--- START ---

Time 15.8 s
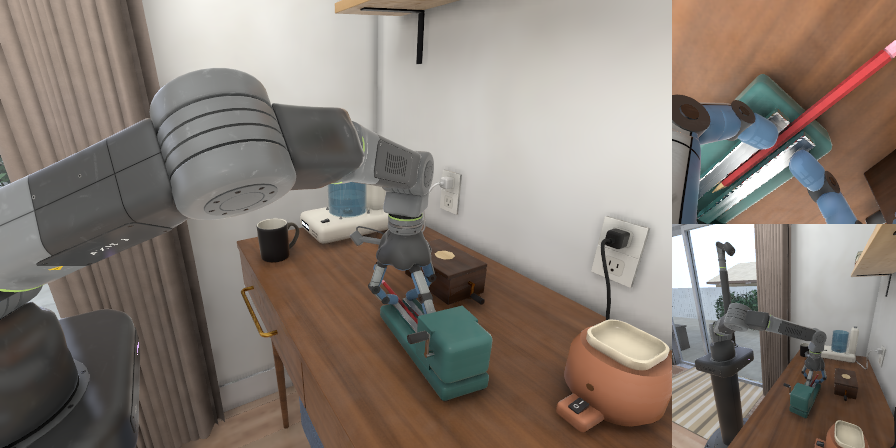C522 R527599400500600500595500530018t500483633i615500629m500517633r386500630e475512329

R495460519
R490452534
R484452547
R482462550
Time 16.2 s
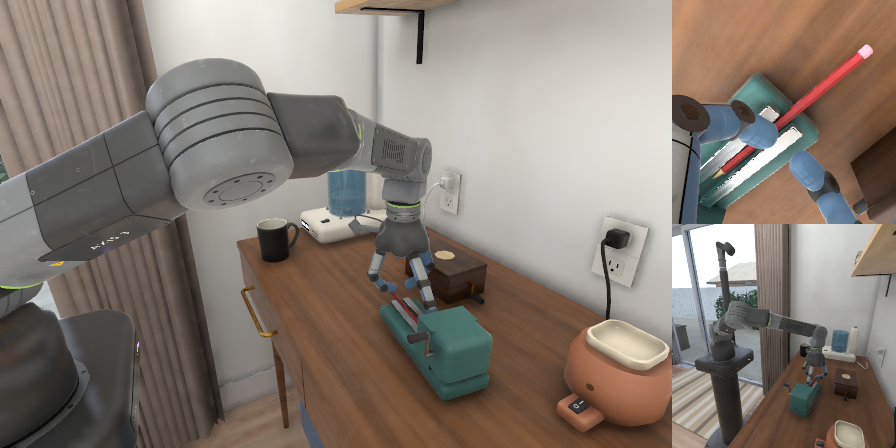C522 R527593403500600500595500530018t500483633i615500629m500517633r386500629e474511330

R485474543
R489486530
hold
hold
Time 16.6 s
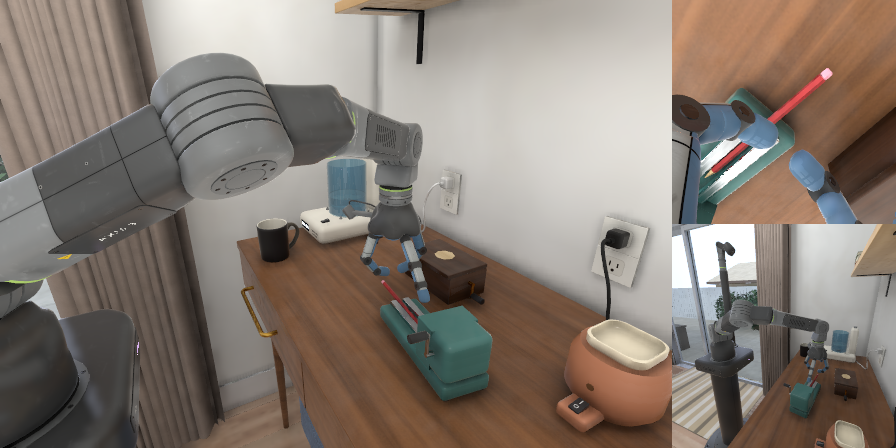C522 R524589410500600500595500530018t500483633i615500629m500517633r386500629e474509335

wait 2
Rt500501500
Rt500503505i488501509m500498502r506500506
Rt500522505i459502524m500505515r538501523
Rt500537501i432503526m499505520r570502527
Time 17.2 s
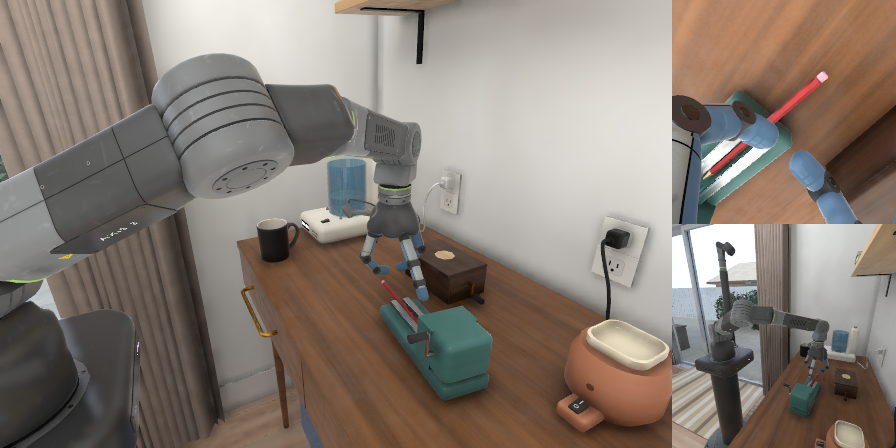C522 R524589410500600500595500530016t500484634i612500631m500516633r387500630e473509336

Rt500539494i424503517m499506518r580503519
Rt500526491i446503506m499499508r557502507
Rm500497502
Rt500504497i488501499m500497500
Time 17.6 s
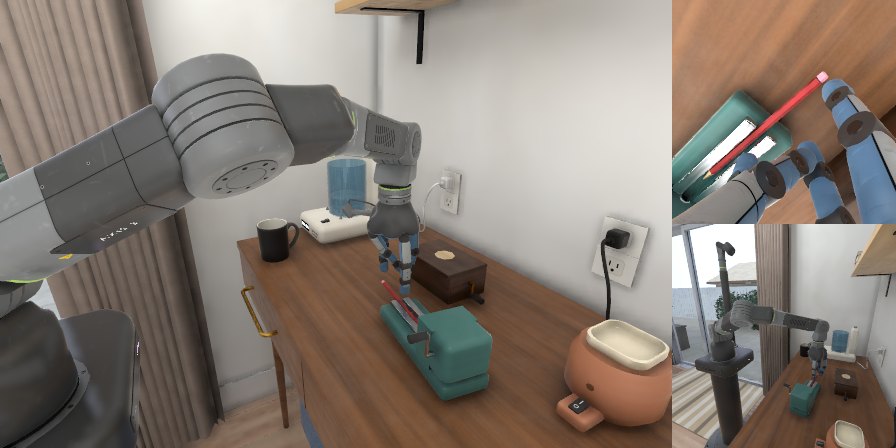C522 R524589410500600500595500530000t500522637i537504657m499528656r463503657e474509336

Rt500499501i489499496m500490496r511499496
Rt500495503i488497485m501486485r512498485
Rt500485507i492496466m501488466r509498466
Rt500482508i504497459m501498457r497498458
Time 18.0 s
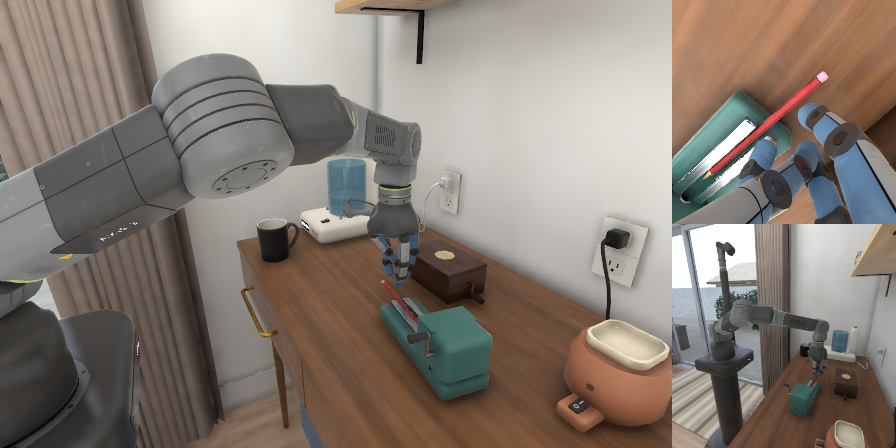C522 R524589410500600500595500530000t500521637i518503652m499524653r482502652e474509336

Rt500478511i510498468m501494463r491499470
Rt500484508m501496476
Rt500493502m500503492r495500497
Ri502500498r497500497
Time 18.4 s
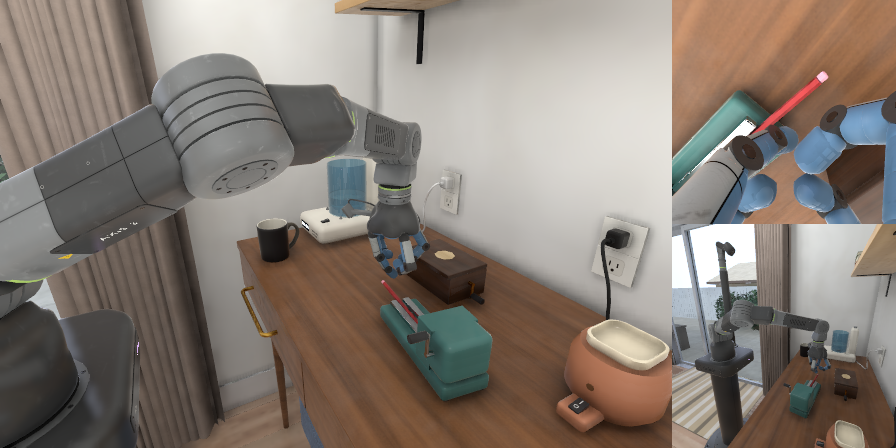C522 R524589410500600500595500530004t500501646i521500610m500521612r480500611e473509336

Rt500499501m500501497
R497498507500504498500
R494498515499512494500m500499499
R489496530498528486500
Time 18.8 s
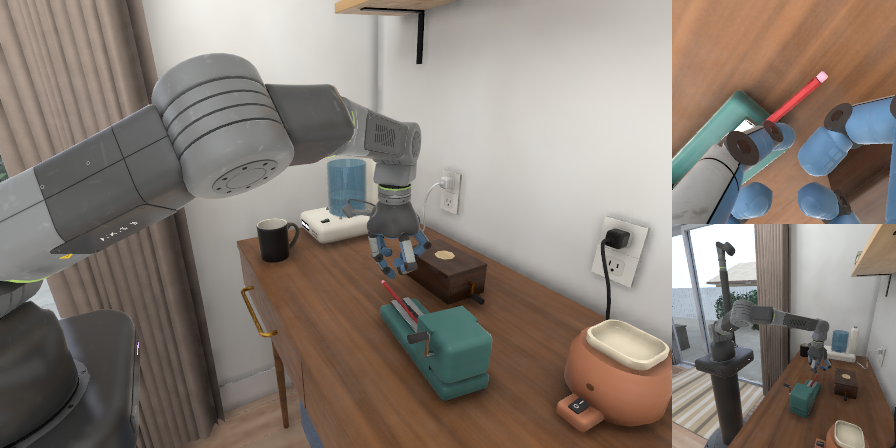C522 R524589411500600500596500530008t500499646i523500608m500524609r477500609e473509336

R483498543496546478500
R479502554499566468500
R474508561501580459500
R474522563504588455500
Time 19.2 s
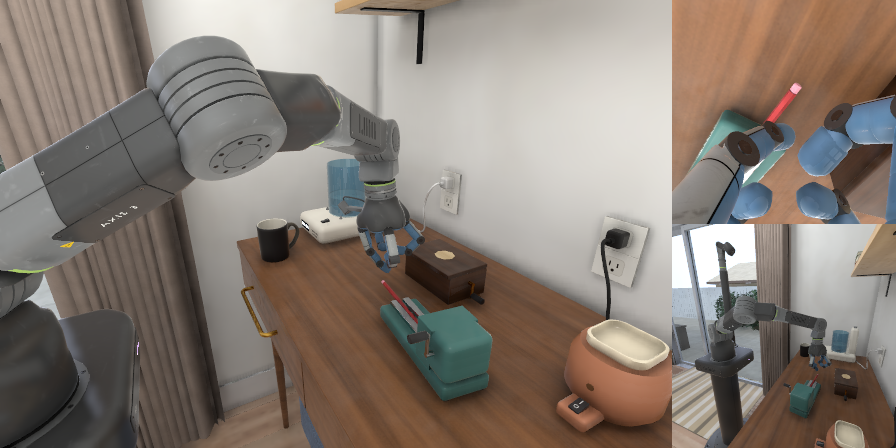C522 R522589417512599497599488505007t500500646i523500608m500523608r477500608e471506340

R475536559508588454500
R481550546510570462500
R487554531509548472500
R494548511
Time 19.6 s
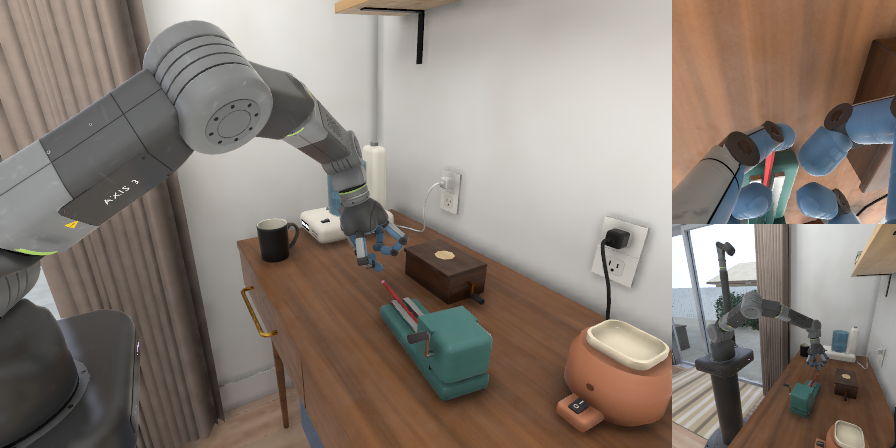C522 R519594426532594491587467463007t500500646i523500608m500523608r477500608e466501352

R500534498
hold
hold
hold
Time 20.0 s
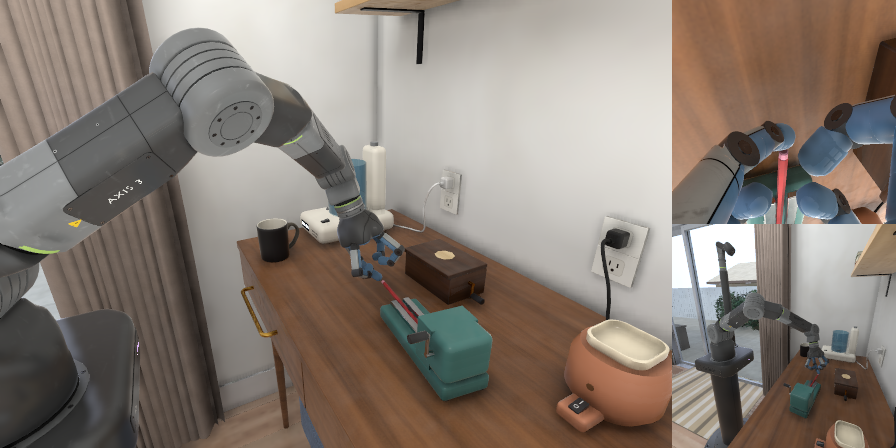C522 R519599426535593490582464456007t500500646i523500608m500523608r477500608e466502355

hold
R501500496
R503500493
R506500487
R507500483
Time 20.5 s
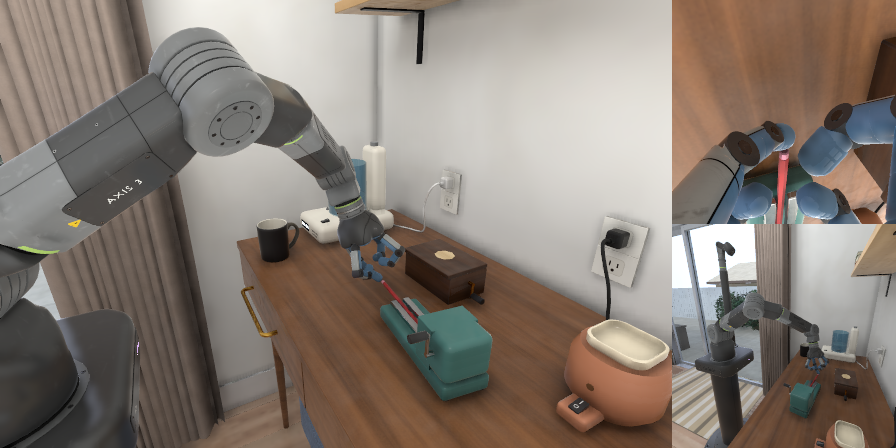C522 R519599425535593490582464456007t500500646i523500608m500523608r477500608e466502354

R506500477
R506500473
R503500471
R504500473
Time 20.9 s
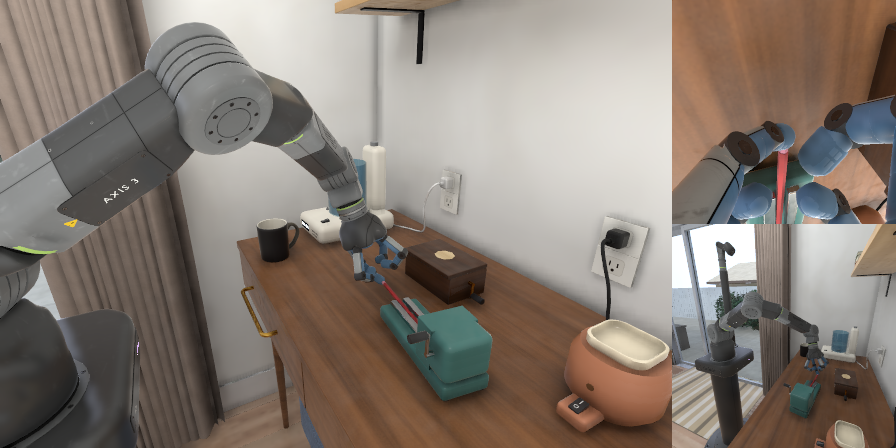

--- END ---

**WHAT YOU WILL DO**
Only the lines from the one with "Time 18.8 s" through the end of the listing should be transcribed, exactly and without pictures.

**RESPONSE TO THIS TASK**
Time 18.8 s
C522 R524589411500600500596500530008t500499646i523500608m500524609r477500609e473509336

R483498543496546478500
R479502554499566468500
R474508561501580459500
R474522563504588455500
Time 19.2 s
C522 R522589417512599497599488505007t500500646i523500608m500523608r477500608e471506340

R475536559508588454500
R481550546510570462500
R487554531509548472500
R494548511
Time 19.6 s
C522 R519594426532594491587467463007t500500646i523500608m500523608r477500608e466501352

R500534498
hold
hold
hold
Time 20.0 s
C522 R519599426535593490582464456007t500500646i523500608m500523608r477500608e466502355

hold
R501500496
R503500493
R506500487
R507500483
Time 20.5 s
C522 R519599425535593490582464456007t500500646i523500608m500523608r477500608e466502354

R506500477
R506500473
R503500471
R504500473
Time 20.9 s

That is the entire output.